Why are plants becoming choosier? It turns out that isotopic discrimination and water use efficiency are related. There are two gatekeepers who choose between the isotopes: the stomata, and the enzymes involved in photosynthesis. When there’s more carbon in the atmosphere, more will be flowing through the stomata. This means that more carbon is reaching the enzymes, which get the chance to be even more selective for the lighter isotope. Some studies suggested that plants would choose to increase their water use efficiency, narrowing their stomata to allow the same amount of carbon in, meaning no change in isotopic choosiness. But this is not what Keeling and his colleagues saw; instead, they found that plants were taking up an even higher proportion of their preferred 12C than before.

 

Balancing the carbon isotope budget

Keeling and the researchers weren’t necessarily focusing on plants in the beginning. They were instead examining the ratio of 12C to 13C in the global atmosphere. When tracking the processes that influence atmospheric carbon isotopes, including fossil fuel burning and ocean-atmosphere CO2 exchange, the scientists found a gap between their modeled atmosphere and observations. No combination of uncertainties in any of their calculations could account for the discrepancy. Keeling and his colleagues recognized that there was some process they weren’t accounting for, and wondered whether the exchange of CO2 between the land and atmosphere (Figure 2) had something to do with it.

 

Figure 2. The Streblus asper, commonly known as the sandpaper tree. Leaves, and more specifically stomata, are the channel by which plants exchange gas and water with the air. Source: Forestowlet via Wikimedia Commons.

 

Using a combination of computational earth models, the researchers simulated scenarios in which plants were choosing to draw down the lighter carbon isotope more than they were before.
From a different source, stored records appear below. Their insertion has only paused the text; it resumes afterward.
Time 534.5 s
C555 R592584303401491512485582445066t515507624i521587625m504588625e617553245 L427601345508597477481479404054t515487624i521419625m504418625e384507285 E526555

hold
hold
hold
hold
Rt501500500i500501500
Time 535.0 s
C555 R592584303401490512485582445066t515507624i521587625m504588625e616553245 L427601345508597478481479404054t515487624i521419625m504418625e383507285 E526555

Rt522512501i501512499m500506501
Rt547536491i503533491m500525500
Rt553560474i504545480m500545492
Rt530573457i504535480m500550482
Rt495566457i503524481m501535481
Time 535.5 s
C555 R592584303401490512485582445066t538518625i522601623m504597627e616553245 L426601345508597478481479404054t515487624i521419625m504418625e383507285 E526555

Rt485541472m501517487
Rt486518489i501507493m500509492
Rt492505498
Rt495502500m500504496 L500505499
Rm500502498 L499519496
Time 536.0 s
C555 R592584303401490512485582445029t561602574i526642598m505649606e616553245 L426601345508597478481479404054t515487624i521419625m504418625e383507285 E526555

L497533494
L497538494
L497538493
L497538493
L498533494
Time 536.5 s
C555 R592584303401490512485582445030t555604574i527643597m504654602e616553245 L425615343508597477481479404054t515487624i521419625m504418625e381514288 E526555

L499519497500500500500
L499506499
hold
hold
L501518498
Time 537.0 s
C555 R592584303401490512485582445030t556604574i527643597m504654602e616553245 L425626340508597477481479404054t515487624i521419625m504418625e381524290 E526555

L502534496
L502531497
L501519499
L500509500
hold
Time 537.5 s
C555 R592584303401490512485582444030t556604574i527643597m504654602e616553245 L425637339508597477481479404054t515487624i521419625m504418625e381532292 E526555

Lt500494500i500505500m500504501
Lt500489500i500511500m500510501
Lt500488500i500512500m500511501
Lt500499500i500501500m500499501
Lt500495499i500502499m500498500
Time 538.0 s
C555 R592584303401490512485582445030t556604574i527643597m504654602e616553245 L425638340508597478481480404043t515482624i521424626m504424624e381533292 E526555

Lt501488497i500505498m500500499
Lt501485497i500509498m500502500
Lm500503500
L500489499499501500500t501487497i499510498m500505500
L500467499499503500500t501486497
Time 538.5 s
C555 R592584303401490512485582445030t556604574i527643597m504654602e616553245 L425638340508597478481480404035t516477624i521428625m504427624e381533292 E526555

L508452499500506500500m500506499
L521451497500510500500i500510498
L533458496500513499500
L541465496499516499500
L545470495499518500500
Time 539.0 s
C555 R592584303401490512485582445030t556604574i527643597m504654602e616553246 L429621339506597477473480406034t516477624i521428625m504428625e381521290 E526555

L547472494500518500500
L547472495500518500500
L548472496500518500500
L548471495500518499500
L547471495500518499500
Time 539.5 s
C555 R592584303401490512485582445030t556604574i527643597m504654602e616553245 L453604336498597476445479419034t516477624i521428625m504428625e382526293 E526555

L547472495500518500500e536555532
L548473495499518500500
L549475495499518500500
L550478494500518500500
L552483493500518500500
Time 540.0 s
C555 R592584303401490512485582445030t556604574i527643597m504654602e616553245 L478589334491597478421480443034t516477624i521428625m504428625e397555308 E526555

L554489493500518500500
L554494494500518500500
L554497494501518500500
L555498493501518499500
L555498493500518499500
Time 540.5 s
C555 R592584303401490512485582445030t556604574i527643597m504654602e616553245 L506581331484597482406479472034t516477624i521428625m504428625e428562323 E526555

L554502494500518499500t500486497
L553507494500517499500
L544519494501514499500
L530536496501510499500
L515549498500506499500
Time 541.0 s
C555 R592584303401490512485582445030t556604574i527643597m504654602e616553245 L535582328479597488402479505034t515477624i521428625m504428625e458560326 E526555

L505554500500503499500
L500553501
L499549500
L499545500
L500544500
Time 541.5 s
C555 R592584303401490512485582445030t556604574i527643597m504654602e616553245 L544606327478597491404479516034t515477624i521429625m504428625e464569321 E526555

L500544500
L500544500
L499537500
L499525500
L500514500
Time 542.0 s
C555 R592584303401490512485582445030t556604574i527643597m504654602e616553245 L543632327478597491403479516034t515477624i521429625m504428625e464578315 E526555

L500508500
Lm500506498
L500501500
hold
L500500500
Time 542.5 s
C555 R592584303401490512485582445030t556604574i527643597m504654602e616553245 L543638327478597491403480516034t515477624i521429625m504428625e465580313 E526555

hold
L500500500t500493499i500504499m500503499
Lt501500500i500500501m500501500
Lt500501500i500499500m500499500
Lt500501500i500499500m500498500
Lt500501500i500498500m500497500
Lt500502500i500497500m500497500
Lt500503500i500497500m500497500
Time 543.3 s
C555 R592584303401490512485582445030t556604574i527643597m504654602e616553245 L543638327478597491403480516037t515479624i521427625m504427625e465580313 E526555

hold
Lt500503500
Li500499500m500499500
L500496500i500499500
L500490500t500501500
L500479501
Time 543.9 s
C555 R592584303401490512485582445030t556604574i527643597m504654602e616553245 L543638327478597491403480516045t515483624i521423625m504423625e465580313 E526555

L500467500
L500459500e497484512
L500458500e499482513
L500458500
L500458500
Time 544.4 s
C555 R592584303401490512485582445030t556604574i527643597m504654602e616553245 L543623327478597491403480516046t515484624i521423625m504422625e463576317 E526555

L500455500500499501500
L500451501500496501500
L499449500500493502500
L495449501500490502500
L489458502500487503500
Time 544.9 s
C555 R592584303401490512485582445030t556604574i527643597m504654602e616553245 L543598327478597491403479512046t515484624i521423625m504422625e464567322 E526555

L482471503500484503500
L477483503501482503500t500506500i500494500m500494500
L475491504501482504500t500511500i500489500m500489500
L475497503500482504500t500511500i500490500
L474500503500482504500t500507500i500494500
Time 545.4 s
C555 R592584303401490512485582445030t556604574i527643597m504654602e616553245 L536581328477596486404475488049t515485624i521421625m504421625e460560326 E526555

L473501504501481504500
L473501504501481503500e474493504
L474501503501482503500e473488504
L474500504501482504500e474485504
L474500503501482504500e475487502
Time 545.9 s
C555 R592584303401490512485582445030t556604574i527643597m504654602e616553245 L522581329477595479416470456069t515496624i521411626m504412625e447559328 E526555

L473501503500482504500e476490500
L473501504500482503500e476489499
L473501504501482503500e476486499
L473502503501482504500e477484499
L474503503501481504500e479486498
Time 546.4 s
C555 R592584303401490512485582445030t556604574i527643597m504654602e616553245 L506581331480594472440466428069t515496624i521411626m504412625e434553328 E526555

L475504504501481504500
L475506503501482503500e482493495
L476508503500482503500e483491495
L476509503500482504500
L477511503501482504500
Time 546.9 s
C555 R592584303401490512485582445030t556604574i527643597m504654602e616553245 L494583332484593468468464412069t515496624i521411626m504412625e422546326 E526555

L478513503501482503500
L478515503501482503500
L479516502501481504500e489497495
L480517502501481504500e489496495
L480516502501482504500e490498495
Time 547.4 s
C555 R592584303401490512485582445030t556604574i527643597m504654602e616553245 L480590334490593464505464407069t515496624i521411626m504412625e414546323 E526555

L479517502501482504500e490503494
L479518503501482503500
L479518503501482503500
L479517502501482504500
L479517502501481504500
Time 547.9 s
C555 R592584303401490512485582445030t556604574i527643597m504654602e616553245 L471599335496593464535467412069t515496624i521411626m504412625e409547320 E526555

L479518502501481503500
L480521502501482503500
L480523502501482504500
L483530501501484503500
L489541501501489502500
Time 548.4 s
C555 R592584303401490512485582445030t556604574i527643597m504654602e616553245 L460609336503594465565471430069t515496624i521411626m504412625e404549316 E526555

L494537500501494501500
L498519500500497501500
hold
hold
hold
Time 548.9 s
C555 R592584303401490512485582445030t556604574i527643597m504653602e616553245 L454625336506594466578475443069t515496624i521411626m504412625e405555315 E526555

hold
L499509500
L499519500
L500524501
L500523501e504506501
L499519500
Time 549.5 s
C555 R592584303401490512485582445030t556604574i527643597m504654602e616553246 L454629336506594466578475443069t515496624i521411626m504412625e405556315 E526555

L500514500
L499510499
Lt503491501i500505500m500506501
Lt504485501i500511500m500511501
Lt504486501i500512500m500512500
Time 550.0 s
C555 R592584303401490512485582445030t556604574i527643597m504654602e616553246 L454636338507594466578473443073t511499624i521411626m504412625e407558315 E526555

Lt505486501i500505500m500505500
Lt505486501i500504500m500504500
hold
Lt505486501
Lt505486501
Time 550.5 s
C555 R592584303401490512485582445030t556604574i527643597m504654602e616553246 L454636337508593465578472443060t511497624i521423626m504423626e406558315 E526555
They found that they could match the observed carbon isotope balance in the atmosphere if they increase the uptake of 12C by plants. Their finding is backed by tree core records, which show that plants indeed take in more 12C when the surrounding CO2 becomes more abundant.

 

Plants in the present, plants in the future

Keeling and his collaborators’ findings were twofold: they were able to balance the global carbon isotope budget by accounting for this increased isotopic selectivity by plants. They also showed that when faced with increasing abundance of available CO­2 in the air and the option of choosing between efficiency and increased growth, plants choose to settle somewhere in between to optimize both. While it is promising to see that plants are using the changes in our climate to their advantage, many questions remain about what these changes mean for plants’ ability to sequester carbon, as well as about how plants will adapt as we reach even higher thresholds of atmospheric CO2 concentrations. Keeling and his collaborators’ findings are important additions to our understanding of how plants are adapting to climatic changes, and how our biosphere might operate in the future.